988. Smallest String Starting From Leaf

求字典顺序最小的路径，路径指叶子节点到根节点的路径。0对应a，1对应b。原题

Input: [0,1,2,3,4,3,4]
Output: "dba"

方法一：先列出所有根到叶子的路径，再reverse求最小值。

def smallestFromLeaf(self, root: 'TreeNode') -> 'str':
    OFFSET = ord('a')
    stack = root and [(root, chr(root.val+OFFSET))]
    ans = '~'
    while stack:
        n, p = stack.pop()
        if not n.left and not n.right:
            ans = min(ans, p[::-1])
        if n.right:
            stack.append((n.right, p+chr(n.right.val+OFFSET)))
        if n.left:
            stack.append((n.left, p+chr(n.left.val+OFFSET)))
    return ans

方法二：dfs. 递归计算完左右节点，然后再将根节点pop掉。

def smallestFromLeaf(self, root: 'TreeNode') -> 'str':
    self.ans = '~'
    
    def dfs(node, A):
        if node:
            A.append(chr(node.val + ord('a')))
            if not node.left and not node.right:
                self.ans = min(self.ans, ''.join(reversed(A)))
            dfs(node.left, A)
            dfs(node.right, A)
            A.pop()
        
    dfs(root, [])
    return self.ans

112. Path Sum

判断是否具有从根节点到叶子节点上的值和为sum。原题

方法一：recursively

def hasPathSum(self, root: 'TreeNode', total: 'int') -> 'bool':
    if not root:
        return False
    elif (not root.left and not root.right and 
        root.val==total):
        return True
    else:
        return (self.hasPathSum(root.left, total-root.val) or 
                self.hasPathSum(root.right, total-root.val))

方法二：iteratively

def hasPathSum(self, root: 'TreeNode', total: 'int') -> 'bool':
    stack = root and [(root, total)]
    while stack:
        n, t = stack.pop()
        if not n.left and not n.right and n.val==t:
            return True
        if n.right:
            stack.append((n.right, t-n.val))
        if n.left:
            stack.append((n.left, t-n.val))
    return False

113. Path Sum II

上题的升级版，要求二维数组返回所有路径。原题

sum = 22

      5
     / \
    4   8
   /   / \
  11  13  4
 /  \    / \
7    2  5   1

[
   [5,4,11,2],
   [5,8,4,5]
]

方法一：iteratively. 举一反三。

def pathSum(self, root: 'TreeNode', total: 'int') -> 'List[List[int]]':
    stack = root and [(root, [root.val], total)]
    ans = []
    while stack:
        n, v, t = stack.pop()
        if not n.left and not n.right and n.val==t:
            ans.append(v)
        if n.right:
            stack.append((n.right, v+[n.right.val], t-n.val))
        if n.left:
            stack.append((n.left, v+[n.left.val], t-n.val))
    return ans

recursively. 先找出所有路径，再过滤，实际上和257题一样。不过这并没有把这道题的特性涵盖进去。

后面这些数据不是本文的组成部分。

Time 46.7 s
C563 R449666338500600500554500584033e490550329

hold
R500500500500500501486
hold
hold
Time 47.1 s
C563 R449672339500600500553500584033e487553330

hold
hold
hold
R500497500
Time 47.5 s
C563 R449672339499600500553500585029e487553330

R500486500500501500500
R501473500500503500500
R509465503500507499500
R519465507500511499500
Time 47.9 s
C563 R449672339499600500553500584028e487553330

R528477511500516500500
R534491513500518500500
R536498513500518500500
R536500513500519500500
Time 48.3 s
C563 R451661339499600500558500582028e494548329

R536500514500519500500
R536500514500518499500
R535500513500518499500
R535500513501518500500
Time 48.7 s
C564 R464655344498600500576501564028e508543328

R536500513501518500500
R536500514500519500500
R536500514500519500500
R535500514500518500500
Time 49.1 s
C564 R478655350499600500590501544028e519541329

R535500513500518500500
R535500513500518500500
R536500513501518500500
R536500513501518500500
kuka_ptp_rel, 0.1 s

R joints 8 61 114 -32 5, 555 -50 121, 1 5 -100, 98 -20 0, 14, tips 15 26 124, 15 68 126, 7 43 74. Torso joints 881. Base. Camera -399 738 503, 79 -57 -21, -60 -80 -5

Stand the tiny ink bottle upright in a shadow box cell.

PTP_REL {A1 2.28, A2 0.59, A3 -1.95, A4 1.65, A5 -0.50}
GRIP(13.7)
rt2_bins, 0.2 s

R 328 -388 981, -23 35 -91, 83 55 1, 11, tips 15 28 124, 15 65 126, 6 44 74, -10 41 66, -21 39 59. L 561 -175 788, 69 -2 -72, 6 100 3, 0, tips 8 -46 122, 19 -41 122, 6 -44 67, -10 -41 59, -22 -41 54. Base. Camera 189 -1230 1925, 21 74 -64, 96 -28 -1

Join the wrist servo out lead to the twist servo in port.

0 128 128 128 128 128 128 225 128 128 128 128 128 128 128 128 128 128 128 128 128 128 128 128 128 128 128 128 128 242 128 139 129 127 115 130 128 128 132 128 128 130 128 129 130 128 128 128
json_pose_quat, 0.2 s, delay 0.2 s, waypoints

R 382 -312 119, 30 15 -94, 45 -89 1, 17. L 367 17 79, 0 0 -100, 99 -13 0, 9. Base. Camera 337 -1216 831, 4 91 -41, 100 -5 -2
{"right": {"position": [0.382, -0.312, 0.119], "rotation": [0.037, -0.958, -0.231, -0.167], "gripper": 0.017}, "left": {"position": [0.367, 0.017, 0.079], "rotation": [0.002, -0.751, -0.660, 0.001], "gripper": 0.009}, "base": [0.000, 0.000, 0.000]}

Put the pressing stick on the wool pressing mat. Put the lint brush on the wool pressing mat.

def pathSum(self, root, sum_val):
    paths = self.all_paths(root)
    return [path for path in paths if sum(path)==sum_val]
    
def all_paths(self, root):
    if not root:
        return []
    return [[root.val]+path
            for kid in (root.left, root.right) if kid
            for path in self.all_paths(kid)] or [[root.val]]

方法三：recursively.

def pathSum(self, root, sum):
    if not root:
        return []
    val, *kids = root.val, root.left, root.right
    if any(kids):
        return [[val] + path
                for kid in kids if kid
                for path in self.pathSum(kid, sum-val)]
    return [[val]] if val==sum else []

方法四: dfs. 注意找到叶子节点后也要pop()。

def pathSum(self, root: TreeNode, sum: int) -> List[List[int]]:
    self.ans = []

    def dfs(node, s, p):
        if not node: return
        p.append(node.val)
        s += node.val
        if not node.left and not node.right and s==sum:
            self.ans.append(p[:])
        else:
            dfs(node.left, s, p)
            dfs(node.right, s, p)
        p.pop()

    dfs(root, 0, [])
    return self.ans

297. Serialize and Deserialize Binary Tree

序列化反序列化二叉树。原题

class Codec:

    def serialize(self, root):
        if not root:
            return '$'
        return (str(root.val) + ',' + self.serialize(root.left) + 
                ',' + self.serialize(root.right))
        
    def deserialize(self, data):
        nodes = data.split(',')[::-1]
        return self.deserialize_tree(nodes)
    
    def deserialize_tree(self, nodes):
        val = nodes.pop()
        if val == '$':
            return None
        root = TreeNode(val)
        root.left = self.deserialize_tree(nodes)
        root.right = self.deserialize_tree(nodes)
        return root

110. Balanced Binary Tree

判断是否是平衡二叉树。原题

方法一：递归+递归。

def isBalanced(self, root):
    if not root:
        return True
    return self.isBalanced(root.left) and self.isBalanced(root.right) and \
           abs(self.max_depth(root.left)-self.max_depth(root.right)) <= 1
    
def max_depth(self, root):
    if not root:
        return 0
    return max(self.max_depth(root.left), self.max_depth(root.right)) + 1

方法二：上诉两种方法中都包含了一些无意义的重复遍历。这里采用后序遍历，边遍历边判断，不会重复节点。受此思想启发，添加一种后序遍历二叉树的方法。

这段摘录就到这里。